Introducing Ref: A Key BitTensor Developer

• The host introduces Ref, a highly knowledgeable and active developer within the BitTensor ecosystem.
• Ref's significant contributions include writing Commit Reveal 2 (with version 3 in deployment), leading the Church Route Discord for developers, driving efforts against weight copying, and running one of the first compute subnets (Subnet 12).
• He also created widely used tools like the Grafana Back Tensor dashboard.
• The host shares a personal anecdote about initially hiring and firing Ref from Upwork, only for Ref to become a core contributor.

The Evolution of Yuma Consensus: From YC1 to YC3

• The host provides context on BitTensor's consensus mechanisms, starting with Yuma Consensus 1 (YC1) outlined in the whitepaper, which proved flawed.
• YC2, introduced by Taco, improved upon YC1 by adding bonds, significantly hindering validator-side exploits. Bonds are a mechanism requiring participants (validators/miners) to lock up capital (Tao), which can be penalized (slashed) for malicious behavior or poor performance, aligning incentives with network health.
• However, YC2's primary issue is its myopic focus on validator agreement rather than agreement based on actual validation work. This created loopholes for "weight copiers"—validators who mimic others' weights without performing validation, thus earning rewards for no work. Weight Copying refers to validators setting their influence (weights) on miners by copying the weights of other validators, rather than performing the independent validation work required by the subnet.
• Ref explains that his work on Commit Reveal and YC3 aims to address these fundamental flaws, particularly the plague of weight copying.

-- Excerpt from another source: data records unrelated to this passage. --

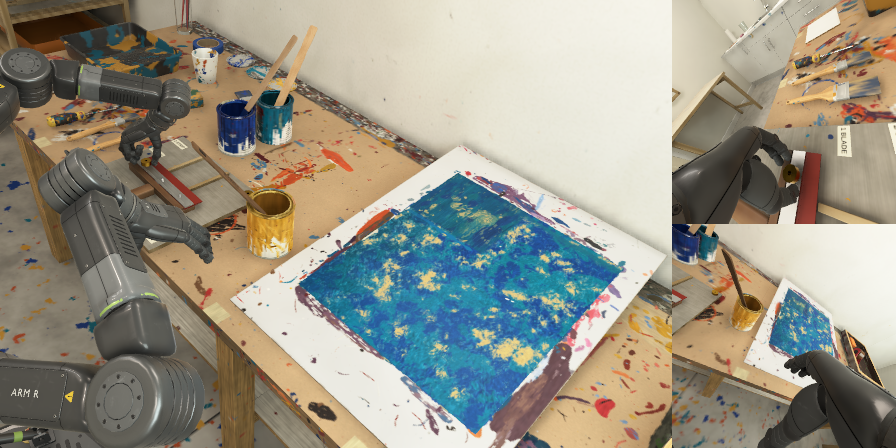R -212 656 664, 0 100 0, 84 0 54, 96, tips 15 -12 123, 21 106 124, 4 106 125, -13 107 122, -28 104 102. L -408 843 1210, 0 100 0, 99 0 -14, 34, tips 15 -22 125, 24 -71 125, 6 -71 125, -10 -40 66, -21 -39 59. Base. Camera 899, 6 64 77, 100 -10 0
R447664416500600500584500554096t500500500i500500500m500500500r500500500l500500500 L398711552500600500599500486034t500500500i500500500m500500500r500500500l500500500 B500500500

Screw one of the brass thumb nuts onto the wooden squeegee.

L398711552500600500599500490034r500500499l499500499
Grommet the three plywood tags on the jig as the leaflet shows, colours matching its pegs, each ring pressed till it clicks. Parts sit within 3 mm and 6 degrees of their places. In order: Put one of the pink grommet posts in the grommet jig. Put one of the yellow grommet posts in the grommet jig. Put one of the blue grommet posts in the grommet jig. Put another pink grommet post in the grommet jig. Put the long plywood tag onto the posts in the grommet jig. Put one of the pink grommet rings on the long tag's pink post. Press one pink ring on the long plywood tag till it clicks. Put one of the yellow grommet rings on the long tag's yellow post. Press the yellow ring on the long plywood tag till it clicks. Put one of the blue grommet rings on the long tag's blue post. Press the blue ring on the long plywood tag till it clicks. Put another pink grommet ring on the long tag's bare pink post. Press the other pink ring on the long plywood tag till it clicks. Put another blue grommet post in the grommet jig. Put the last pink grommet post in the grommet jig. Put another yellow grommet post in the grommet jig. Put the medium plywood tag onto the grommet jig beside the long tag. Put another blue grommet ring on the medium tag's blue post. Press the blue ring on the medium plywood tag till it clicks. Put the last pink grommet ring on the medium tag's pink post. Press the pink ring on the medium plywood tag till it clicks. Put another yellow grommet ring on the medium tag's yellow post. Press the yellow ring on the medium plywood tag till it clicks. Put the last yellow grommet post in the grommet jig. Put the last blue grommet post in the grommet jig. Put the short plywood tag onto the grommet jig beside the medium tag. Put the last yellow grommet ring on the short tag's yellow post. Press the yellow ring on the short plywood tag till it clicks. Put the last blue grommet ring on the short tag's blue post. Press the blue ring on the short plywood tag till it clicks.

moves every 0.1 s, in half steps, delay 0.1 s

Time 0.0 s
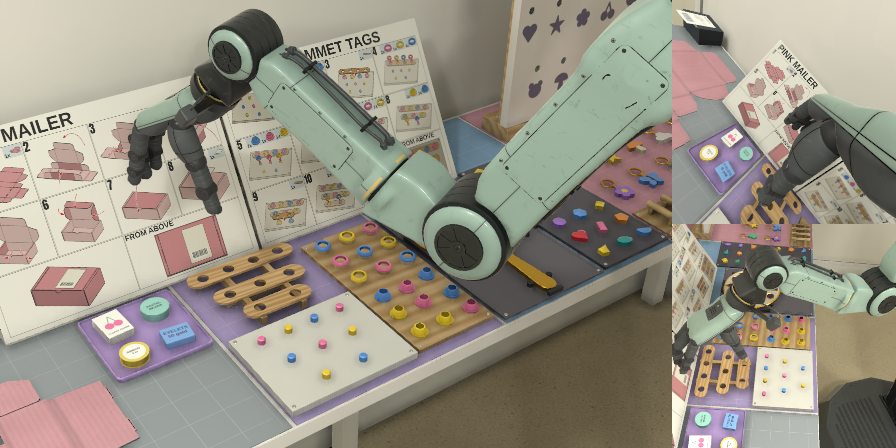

Introducing the Collateral Smart Contract: Raising the Stakes for Miners

• Ref introduces a new Collateral Smart Contract, designed to combat miner cheating within subnets.
• Currently, miners can exploit subnets, farm emissions (rewards), and exit before facing consequences. The new contract requires miners to pay a security deposit (e.g., 5 Tao) to participate.
• If a miner is caught cheating by validators, this collateral is burned, introducing a direct financial cost to malicious behavior.
• This is the first smart contract tightly integrated with subnet logic, requiring new features in the subtensor (BitTensor's core blockchain component).
• Ref notes the technical complexity involving different key types (standard SS58 Polkadot keys and EVM-compatible H160 keys for smart contracts) but assures that scripts will simplify miner interaction. EVM (Ethereum Virtual Machine) is a computation engine that executes smart contracts on Ethereum and compatible chains; H160 is the address format used within the EVM. SS58 is the address format used by Substrate-based chains like Polkadot and BitTensor.
• A dashboard has been built to monitor collateral, demonstrating successful tests where cheating miners had their collateral burned. This mechanism aims to disincentivize cheating, especially for accessing "organic tasks" (real user tasks).

Deep Dive into Yuma 3 (YC3): Rewarding Eager Validators

• Ref explains the core problem YC3 solves by contrasting it with YC1 and YC2 using simulation charts.
• In YC1, large validators disproportionately benefit, even if smaller validators are quicker or more accurate in identifying the best miners.
• YC2 attempted to fix this but inadvertently penalizes "eager" validators who are first to identify and vote for a new top-performing miner. Ref discovered this anomaly by analyzing real network data (Subnet 9), where the first validator to switch was penalized, while the largest validator still gained the most. Ref states, "Turns out Yuma 2 doesn't really work the way we all thought it works."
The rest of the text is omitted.